La duda de fondo es si eso representó una novedad aportada por la Compañía. Y es que, echando la vista atrás, se encuentra uno, mucho antes del año cero de nuestra civilización, con los fenicios, que hicieron del comercio (y de la navegación, porque lo uno no se entiende sin lo otro) el modo de asentarse en otros lugares del mediterráneo y de proceder a la aculturación de los nativos, que acaba siendo la única manera estable de dominar. Más tarde (aunque en cualquier caso antes de que los británicos empezasen a pensar en el subcontinente) salen a la palestra las ciudades de la Liga Hanseática, en el Mar del Morte y en el Báltico (para los alemanes, el Ostsee, el Mar del Este). O sea, que, al cabo, sucede que, para llegar a la dominación -lo que el libro en la portada llama “el expolio”-, empezar por comprar y vender -lo que en cada momento la gente tenga o necesite, respectivamente- no resulta algo infrecuente. Más bien justo a la inversa.

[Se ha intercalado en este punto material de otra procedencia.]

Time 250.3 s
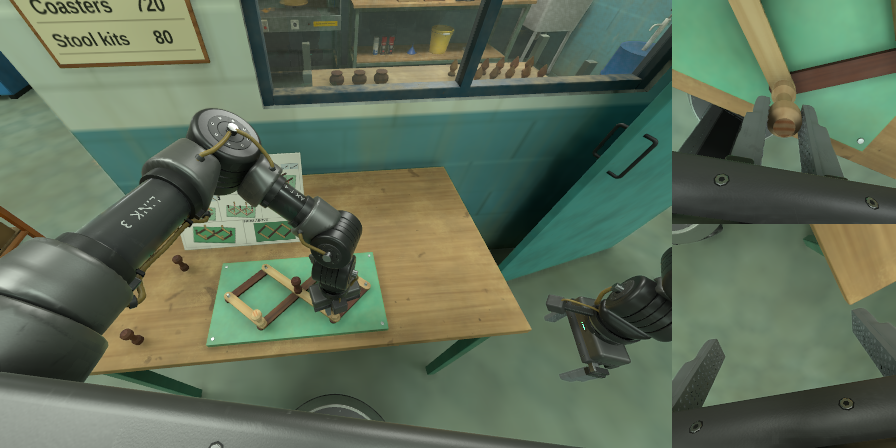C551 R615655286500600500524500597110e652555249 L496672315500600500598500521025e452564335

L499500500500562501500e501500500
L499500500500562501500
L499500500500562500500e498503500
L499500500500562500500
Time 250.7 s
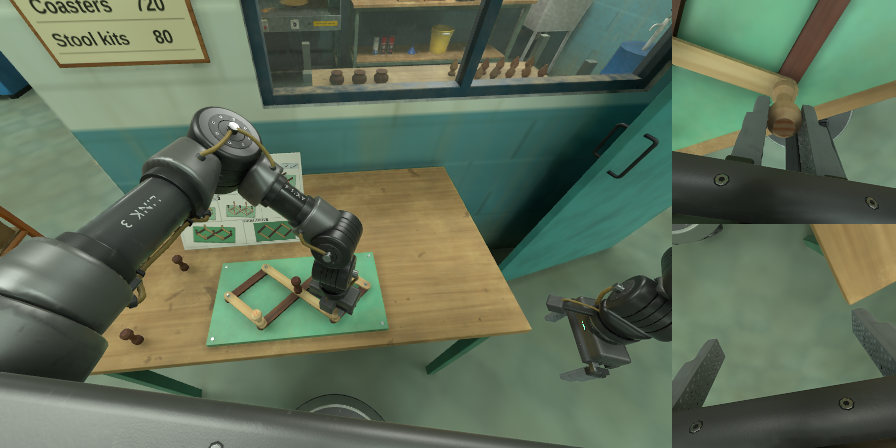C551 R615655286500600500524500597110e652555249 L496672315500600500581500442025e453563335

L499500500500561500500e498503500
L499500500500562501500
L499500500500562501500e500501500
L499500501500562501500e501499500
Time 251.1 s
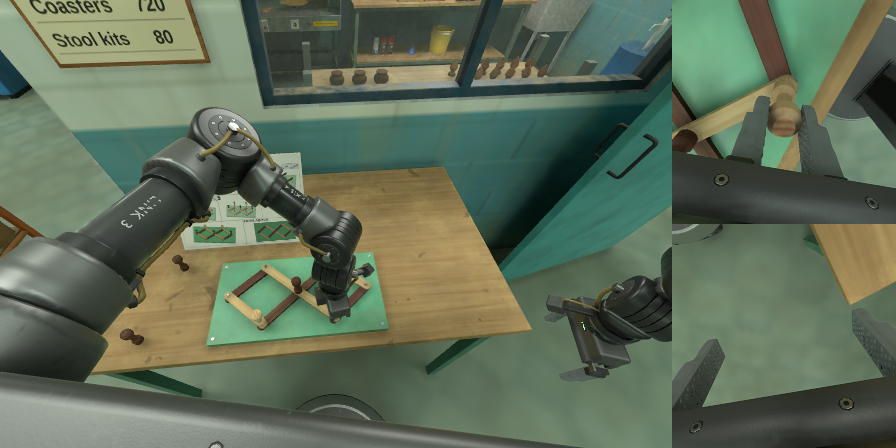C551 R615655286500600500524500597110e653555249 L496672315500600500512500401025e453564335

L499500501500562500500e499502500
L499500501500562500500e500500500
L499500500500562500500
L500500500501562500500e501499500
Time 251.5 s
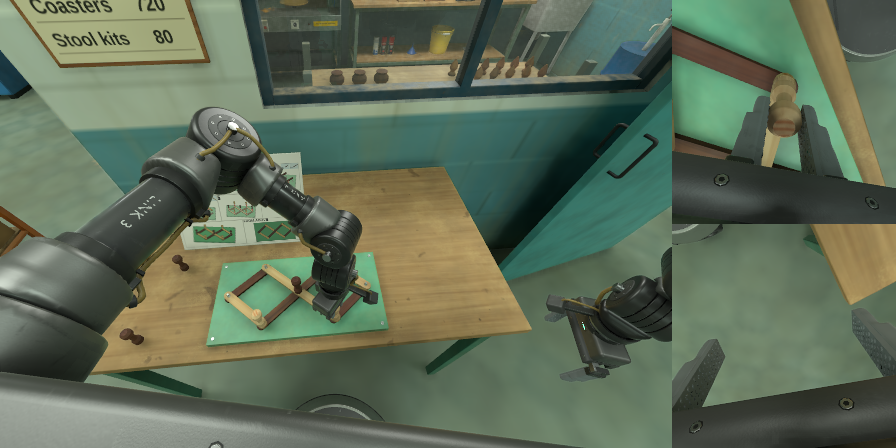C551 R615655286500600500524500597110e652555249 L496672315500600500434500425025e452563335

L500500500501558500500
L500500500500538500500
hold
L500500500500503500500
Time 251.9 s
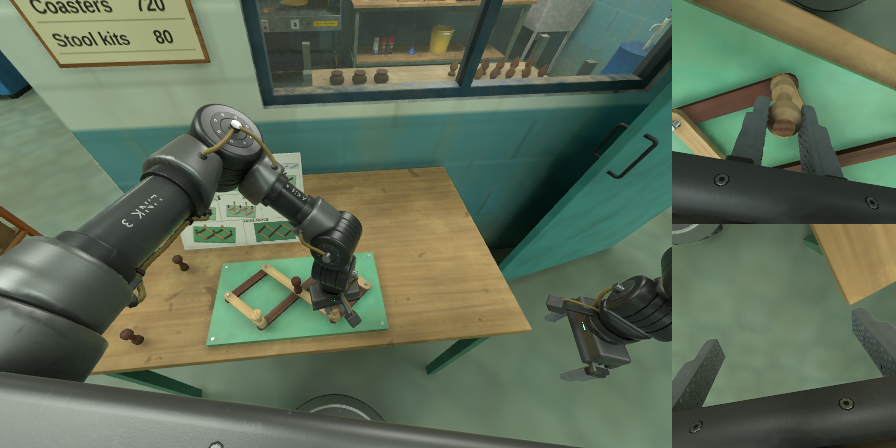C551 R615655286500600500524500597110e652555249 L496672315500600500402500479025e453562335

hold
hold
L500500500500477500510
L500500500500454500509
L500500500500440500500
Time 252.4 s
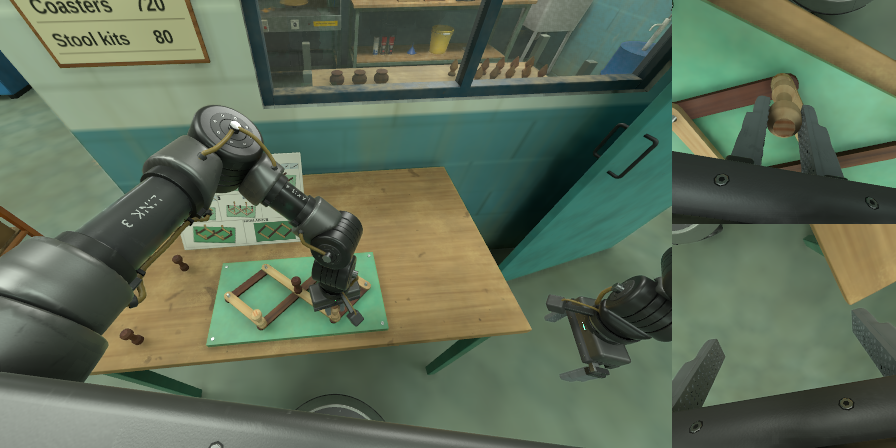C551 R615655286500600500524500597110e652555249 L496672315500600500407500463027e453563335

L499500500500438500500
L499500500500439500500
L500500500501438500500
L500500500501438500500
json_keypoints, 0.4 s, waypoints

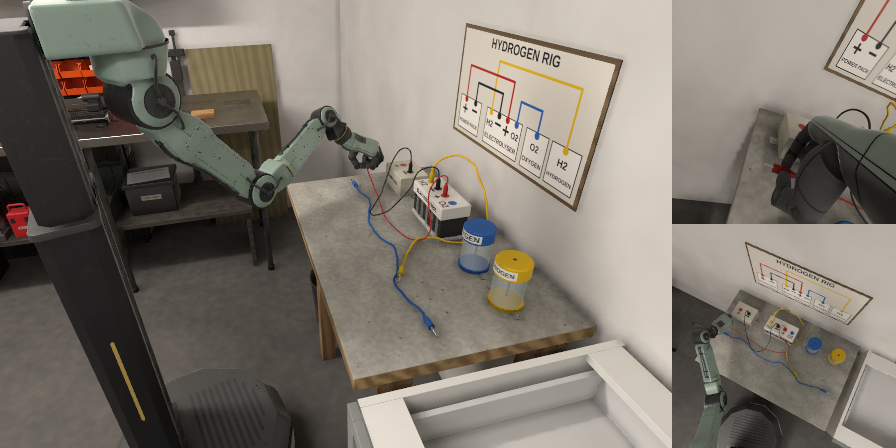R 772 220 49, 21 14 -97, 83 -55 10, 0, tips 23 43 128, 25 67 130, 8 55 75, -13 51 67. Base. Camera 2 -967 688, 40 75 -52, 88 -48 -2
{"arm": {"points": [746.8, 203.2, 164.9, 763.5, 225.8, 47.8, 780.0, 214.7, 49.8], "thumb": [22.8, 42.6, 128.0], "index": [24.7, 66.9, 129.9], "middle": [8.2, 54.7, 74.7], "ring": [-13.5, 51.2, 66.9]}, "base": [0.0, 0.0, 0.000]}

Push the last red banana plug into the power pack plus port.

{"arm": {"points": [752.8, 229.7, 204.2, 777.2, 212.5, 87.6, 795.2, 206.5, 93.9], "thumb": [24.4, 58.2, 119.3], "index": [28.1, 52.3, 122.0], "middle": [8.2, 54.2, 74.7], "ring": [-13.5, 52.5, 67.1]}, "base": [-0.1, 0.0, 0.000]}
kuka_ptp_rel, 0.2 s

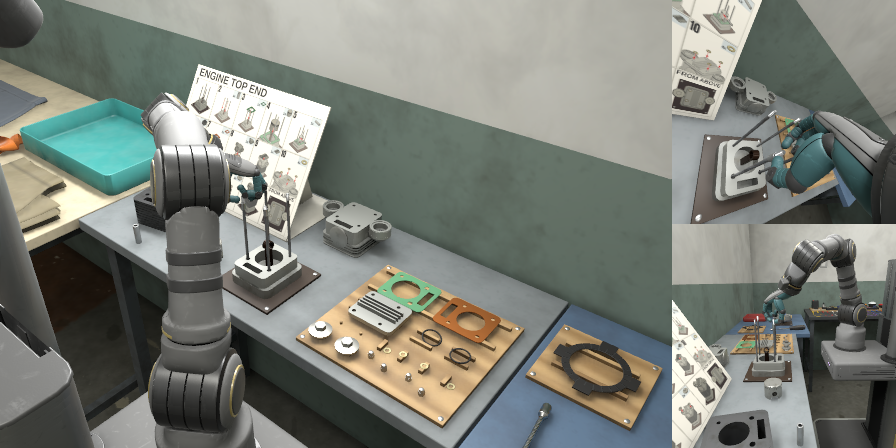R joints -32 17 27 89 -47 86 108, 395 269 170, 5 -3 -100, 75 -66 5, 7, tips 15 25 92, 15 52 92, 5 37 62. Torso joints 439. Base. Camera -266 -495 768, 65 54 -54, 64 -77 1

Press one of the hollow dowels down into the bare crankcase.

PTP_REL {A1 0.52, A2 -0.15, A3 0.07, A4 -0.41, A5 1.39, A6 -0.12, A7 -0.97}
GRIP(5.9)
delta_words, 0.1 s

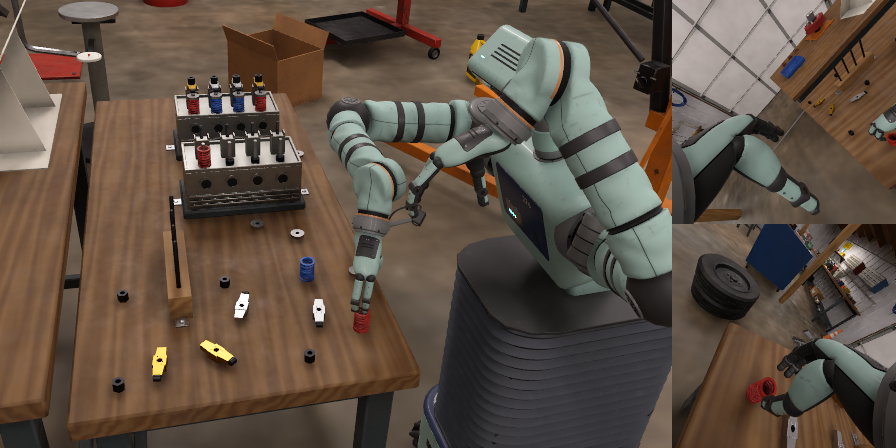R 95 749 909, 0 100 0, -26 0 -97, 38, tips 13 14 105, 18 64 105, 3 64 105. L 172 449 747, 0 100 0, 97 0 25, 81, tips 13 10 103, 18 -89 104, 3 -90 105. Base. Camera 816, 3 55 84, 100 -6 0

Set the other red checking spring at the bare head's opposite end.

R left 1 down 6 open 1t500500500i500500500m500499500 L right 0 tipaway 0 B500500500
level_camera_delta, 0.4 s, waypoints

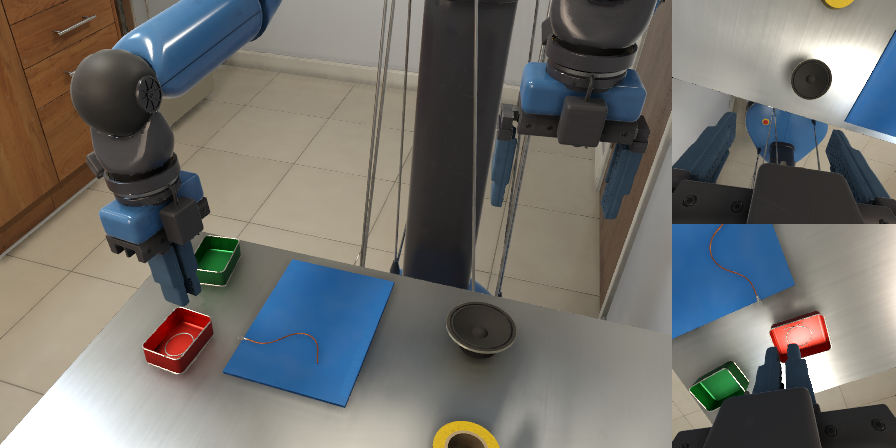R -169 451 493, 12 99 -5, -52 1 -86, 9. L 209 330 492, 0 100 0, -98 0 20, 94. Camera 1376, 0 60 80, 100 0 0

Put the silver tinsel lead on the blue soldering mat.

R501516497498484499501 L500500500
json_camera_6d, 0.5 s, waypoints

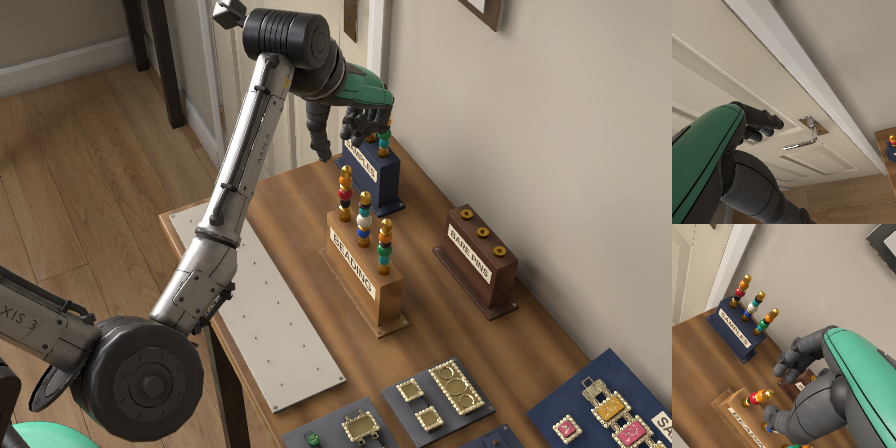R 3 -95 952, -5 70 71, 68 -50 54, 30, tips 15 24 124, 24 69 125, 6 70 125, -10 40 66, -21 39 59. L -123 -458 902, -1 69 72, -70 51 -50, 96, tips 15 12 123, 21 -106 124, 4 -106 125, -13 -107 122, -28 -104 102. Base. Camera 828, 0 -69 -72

El mérito de la Compañía de las Indias Orientales -por supuesto, no una entidad comprometida con los derechos humanos y devota de los escrúpulos a la hora de desempeñarse- hay que buscarlo más bien en otra cosa. Seguramente, en la encomiable economía de medios desplegados, lo barata que salió: visto con los ojos de nuestra época, en la que todo se despilfarra y dilapida (y no sólo en España: piénsese en la fortuna que los occidentales hemos enterrado en los últimos veinte años en Afganistán, país, se insiste, colindante con el subcontinente: no llegó a formar parte de la India británica, pero casi), aquello constituyó, dentro de la variedad de clases y colores de los chiringuitos, el más eficaz y, más aún, el más eficiente.